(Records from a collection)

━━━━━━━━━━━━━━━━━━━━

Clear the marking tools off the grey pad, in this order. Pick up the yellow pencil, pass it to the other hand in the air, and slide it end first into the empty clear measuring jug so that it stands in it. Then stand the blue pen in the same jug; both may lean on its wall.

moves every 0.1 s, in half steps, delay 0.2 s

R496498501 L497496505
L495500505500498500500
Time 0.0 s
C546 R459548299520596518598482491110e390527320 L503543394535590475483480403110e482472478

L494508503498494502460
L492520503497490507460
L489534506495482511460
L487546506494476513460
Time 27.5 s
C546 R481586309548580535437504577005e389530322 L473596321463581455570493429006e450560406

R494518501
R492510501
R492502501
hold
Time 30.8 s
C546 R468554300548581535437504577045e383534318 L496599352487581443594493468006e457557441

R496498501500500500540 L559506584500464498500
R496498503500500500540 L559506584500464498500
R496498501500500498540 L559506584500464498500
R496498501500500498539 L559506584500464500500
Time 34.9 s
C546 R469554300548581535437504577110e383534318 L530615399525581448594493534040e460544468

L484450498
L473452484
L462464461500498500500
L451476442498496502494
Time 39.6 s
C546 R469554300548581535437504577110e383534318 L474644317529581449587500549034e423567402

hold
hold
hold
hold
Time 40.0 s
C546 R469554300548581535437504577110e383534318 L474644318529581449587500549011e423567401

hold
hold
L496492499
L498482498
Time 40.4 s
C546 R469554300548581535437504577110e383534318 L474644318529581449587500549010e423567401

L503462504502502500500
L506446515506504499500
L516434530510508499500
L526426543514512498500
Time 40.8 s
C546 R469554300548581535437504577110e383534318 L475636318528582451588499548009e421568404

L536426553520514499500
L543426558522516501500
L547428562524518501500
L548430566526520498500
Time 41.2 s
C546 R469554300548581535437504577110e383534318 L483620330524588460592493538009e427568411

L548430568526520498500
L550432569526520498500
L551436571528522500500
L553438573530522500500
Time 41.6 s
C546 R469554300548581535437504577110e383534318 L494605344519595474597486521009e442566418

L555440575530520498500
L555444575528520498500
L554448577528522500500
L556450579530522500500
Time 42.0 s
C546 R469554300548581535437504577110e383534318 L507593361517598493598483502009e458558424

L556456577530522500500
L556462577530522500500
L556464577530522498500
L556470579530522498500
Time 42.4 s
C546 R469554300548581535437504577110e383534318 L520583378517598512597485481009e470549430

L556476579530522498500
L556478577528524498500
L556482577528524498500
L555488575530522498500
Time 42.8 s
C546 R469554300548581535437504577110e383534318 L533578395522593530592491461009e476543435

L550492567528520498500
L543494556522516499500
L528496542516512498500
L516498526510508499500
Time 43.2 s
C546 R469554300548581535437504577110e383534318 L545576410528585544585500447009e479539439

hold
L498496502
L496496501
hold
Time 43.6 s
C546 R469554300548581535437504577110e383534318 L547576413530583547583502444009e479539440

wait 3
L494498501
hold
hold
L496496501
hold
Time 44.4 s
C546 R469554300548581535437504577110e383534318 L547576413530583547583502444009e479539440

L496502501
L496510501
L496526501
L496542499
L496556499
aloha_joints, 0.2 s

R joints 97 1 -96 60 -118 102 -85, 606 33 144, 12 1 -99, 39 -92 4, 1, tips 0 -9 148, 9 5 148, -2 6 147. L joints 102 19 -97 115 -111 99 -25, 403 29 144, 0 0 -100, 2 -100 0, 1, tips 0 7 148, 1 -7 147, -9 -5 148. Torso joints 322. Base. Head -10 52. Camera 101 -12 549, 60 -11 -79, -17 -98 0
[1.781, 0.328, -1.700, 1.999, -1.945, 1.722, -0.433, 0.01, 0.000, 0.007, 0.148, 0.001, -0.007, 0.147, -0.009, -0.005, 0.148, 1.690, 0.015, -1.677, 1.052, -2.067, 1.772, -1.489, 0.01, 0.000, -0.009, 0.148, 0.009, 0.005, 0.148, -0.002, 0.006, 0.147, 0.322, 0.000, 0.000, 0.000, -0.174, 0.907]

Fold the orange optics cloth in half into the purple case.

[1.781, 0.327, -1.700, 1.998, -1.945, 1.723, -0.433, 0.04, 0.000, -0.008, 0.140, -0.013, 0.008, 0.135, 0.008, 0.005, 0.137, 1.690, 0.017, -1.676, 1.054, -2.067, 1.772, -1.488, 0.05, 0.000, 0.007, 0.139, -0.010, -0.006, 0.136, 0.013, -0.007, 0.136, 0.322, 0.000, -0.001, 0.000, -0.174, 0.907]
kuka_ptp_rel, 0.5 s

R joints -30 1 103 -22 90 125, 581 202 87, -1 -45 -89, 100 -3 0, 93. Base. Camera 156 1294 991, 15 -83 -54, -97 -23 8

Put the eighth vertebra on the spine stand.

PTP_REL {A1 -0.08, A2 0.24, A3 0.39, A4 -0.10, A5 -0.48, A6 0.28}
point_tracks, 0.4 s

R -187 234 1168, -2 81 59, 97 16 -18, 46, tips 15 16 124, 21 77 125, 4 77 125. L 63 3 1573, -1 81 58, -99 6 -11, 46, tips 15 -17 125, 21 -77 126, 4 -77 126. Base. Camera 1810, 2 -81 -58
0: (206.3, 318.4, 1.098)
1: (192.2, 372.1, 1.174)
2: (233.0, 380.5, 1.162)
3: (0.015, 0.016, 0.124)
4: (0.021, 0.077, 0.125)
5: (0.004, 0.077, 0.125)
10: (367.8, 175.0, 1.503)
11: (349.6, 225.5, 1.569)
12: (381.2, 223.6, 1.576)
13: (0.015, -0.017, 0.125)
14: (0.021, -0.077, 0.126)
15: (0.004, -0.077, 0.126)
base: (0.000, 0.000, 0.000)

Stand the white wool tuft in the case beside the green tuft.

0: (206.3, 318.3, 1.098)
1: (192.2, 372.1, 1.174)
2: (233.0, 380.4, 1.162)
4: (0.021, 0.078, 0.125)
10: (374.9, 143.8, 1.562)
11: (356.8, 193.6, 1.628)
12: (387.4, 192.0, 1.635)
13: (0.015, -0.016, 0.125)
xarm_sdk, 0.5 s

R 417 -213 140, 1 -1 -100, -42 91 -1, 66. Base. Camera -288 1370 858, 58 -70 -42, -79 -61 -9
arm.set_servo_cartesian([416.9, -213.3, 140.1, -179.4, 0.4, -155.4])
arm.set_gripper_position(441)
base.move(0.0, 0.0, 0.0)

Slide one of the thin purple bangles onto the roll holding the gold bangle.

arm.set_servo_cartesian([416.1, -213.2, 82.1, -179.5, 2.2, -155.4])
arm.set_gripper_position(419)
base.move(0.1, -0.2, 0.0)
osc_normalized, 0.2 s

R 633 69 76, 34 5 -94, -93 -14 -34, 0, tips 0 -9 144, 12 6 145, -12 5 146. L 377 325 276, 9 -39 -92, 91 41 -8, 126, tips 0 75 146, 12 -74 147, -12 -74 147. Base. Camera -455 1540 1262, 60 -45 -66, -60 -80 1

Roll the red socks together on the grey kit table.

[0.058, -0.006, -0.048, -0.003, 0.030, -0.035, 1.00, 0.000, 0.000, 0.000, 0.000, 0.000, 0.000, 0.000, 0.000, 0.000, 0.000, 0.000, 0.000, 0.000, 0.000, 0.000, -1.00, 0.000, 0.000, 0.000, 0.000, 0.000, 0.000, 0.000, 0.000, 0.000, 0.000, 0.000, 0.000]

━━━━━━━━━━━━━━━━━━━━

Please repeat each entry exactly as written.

Clear the marking tools off the grey pad, in this order. Pick up the yellow pencil, pass it to the other hand in the air, and slide it end first into the empty clear measuring jug so that it stands in it. Then stand the blue pen in the same jug; both may lean on its wall.

moves every 0.1 s, in half steps, delay 0.2 s

R496498501 L497496505
L495500505500498500500
Time 0.0 s
C546 R459548299520596518598482491110e390527320 L503543394535590475483480403110e482472478

L494508503498494502460
L492520503497490507460
L489534506495482511460
L487546506494476513460
Time 27.5 s
C546 R481586309548580535437504577005e389530322 L473596321463581455570493429006e450560406

R494518501
R492510501
R492502501
hold
Time 30.8 s
C546 R468554300548581535437504577045e383534318 L496599352487581443594493468006e457557441

R496498501500500500540 L559506584500464498500
R496498503500500500540 L559506584500464498500
R496498501500500498540 L559506584500464498500
R496498501500500498539 L559506584500464500500
Time 34.9 s
C546 R469554300548581535437504577110e383534318 L530615399525581448594493534040e460544468

L484450498
L473452484
L462464461500498500500
L451476442498496502494
Time 39.6 s
C546 R469554300548581535437504577110e383534318 L474644317529581449587500549034e423567402

hold
hold
hold
hold
Time 40.0 s
C546 R469554300548581535437504577110e383534318 L474644318529581449587500549011e423567401

hold
hold
L496492499
L498482498
Time 40.4 s
C546 R469554300548581535437504577110e383534318 L474644318529581449587500549010e423567401

L503462504502502500500
L506446515506504499500
L516434530510508499500
L526426543514512498500
Time 40.8 s
C546 R469554300548581535437504577110e383534318 L475636318528582451588499548009e421568404

L536426553520514499500
L543426558522516501500
L547428562524518501500
L548430566526520498500
Time 41.2 s
C546 R469554300548581535437504577110e383534318 L483620330524588460592493538009e427568411

L548430568526520498500
L550432569526520498500
L551436571528522500500
L553438573530522500500
Time 41.6 s
C546 R469554300548581535437504577110e383534318 L494605344519595474597486521009e442566418

L555440575530520498500
L555444575528520498500
L554448577528522500500
L556450579530522500500
Time 42.0 s
C546 R469554300548581535437504577110e383534318 L507593361517598493598483502009e458558424

L556456577530522500500
L556462577530522500500
L556464577530522498500
L556470579530522498500
Time 42.4 s
C546 R469554300548581535437504577110e383534318 L520583378517598512597485481009e470549430

L556476579530522498500
L556478577528524498500
L556482577528524498500
L555488575530522498500
Time 42.8 s
C546 R469554300548581535437504577110e383534318 L533578395522593530592491461009e476543435

L550492567528520498500
L543494556522516499500
L528496542516512498500
L516498526510508499500
Time 43.2 s
C546 R469554300548581535437504577110e383534318 L545576410528585544585500447009e479539439

hold
L498496502
L496496501
hold
Time 43.6 s
C546 R469554300548581535437504577110e383534318 L547576413530583547583502444009e479539440

wait 3
L494498501
hold
hold
L496496501
hold
Time 44.4 s
C546 R469554300548581535437504577110e383534318 L547576413530583547583502444009e479539440

L496502501
L496510501
L496526501
L496542499
L496556499
aloha_joints, 0.2 s

R joints 97 1 -96 60 -118 102 -85, 606 33 144, 12 1 -99, 39 -92 4, 1, tips 0 -9 148, 9 5 148, -2 6 147. L joints 102 19 -97 115 -111 99 -25, 403 29 144, 0 0 -100, 2 -100 0, 1, tips 0 7 148, 1 -7 147, -9 -5 148. Torso joints 322. Base. Head -10 52. Camera 101 -12 549, 60 -11 -79, -17 -98 0
[1.781, 0.328, -1.700, 1.999, -1.945, 1.722, -0.433, 0.01, 0.000, 0.007, 0.148, 0.001, -0.007, 0.147, -0.009, -0.005, 0.148, 1.690, 0.015, -1.677, 1.052, -2.067, 1.772, -1.489, 0.01, 0.000, -0.009, 0.148, 0.009, 0.005, 0.148, -0.002, 0.006, 0.147, 0.322, 0.000, 0.000, 0.000, -0.174, 0.907]

Fold the orange optics cloth in half into the purple case.

[1.781, 0.327, -1.700, 1.998, -1.945, 1.723, -0.433, 0.04, 0.000, -0.008, 0.140, -0.013, 0.008, 0.135, 0.008, 0.005, 0.137, 1.690, 0.017, -1.676, 1.054, -2.067, 1.772, -1.488, 0.05, 0.000, 0.007, 0.139, -0.010, -0.006, 0.136, 0.013, -0.007, 0.136, 0.322, 0.000, -0.001, 0.000, -0.174, 0.907]
kuka_ptp_rel, 0.5 s

R joints -30 1 103 -22 90 125, 581 202 87, -1 -45 -89, 100 -3 0, 93. Base. Camera 156 1294 991, 15 -83 -54, -97 -23 8

Put the eighth vertebra on the spine stand.

PTP_REL {A1 -0.08, A2 0.24, A3 0.39, A4 -0.10, A5 -0.48, A6 0.28}
point_tracks, 0.4 s

R -187 234 1168, -2 81 59, 97 16 -18, 46, tips 15 16 124, 21 77 125, 4 77 125. L 63 3 1573, -1 81 58, -99 6 -11, 46, tips 15 -17 125, 21 -77 126, 4 -77 126. Base. Camera 1810, 2 -81 -58
0: (206.3, 318.4, 1.098)
1: (192.2, 372.1, 1.174)
2: (233.0, 380.5, 1.162)
3: (0.015, 0.016, 0.124)
4: (0.021, 0.077, 0.125)
5: (0.004, 0.077, 0.125)
10: (367.8, 175.0, 1.503)
11: (349.6, 225.5, 1.569)
12: (381.2, 223.6, 1.576)
13: (0.015, -0.017, 0.125)
14: (0.021, -0.077, 0.126)
15: (0.004, -0.077, 0.126)
base: (0.000, 0.000, 0.000)

Stand the white wool tuft in the case beside the green tuft.

0: (206.3, 318.3, 1.098)
1: (192.2, 372.1, 1.174)
2: (233.0, 380.4, 1.162)
4: (0.021, 0.078, 0.125)
10: (374.9, 143.8, 1.562)
11: (356.8, 193.6, 1.628)
12: (387.4, 192.0, 1.635)
13: (0.015, -0.016, 0.125)
xarm_sdk, 0.5 s

R 417 -213 140, 1 -1 -100, -42 91 -1, 66. Base. Camera -288 1370 858, 58 -70 -42, -79 -61 -9
arm.set_servo_cartesian([416.9, -213.3, 140.1, -179.4, 0.4, -155.4])
arm.set_gripper_position(441)
base.move(0.0, 0.0, 0.0)

Slide one of the thin purple bangles onto the roll holding the gold bangle.

arm.set_servo_cartesian([416.1, -213.2, 82.1, -179.5, 2.2, -155.4])
arm.set_gripper_position(419)
base.move(0.1, -0.2, 0.0)
osc_normalized, 0.2 s

R 633 69 76, 34 5 -94, -93 -14 -34, 0, tips 0 -9 144, 12 6 145, -12 5 146. L 377 325 276, 9 -39 -92, 91 41 -8, 126, tips 0 75 146, 12 -74 147, -12 -74 147. Base. Camera -455 1540 1262, 60 -45 -66, -60 -80 1

Roll the red socks together on the grey kit table.

[0.058, -0.006, -0.048, -0.003, 0.030, -0.035, 1.00, 0.000, 0.000, 0.000, 0.000, 0.000, 0.000, 0.000, 0.000, 0.000, 0.000, 0.000, 0.000, 0.000, 0.000, 0.000, -1.00, 0.000, 0.000, 0.000, 0.000, 0.000, 0.000, 0.000, 0.000, 0.000, 0.000, 0.000, 0.000]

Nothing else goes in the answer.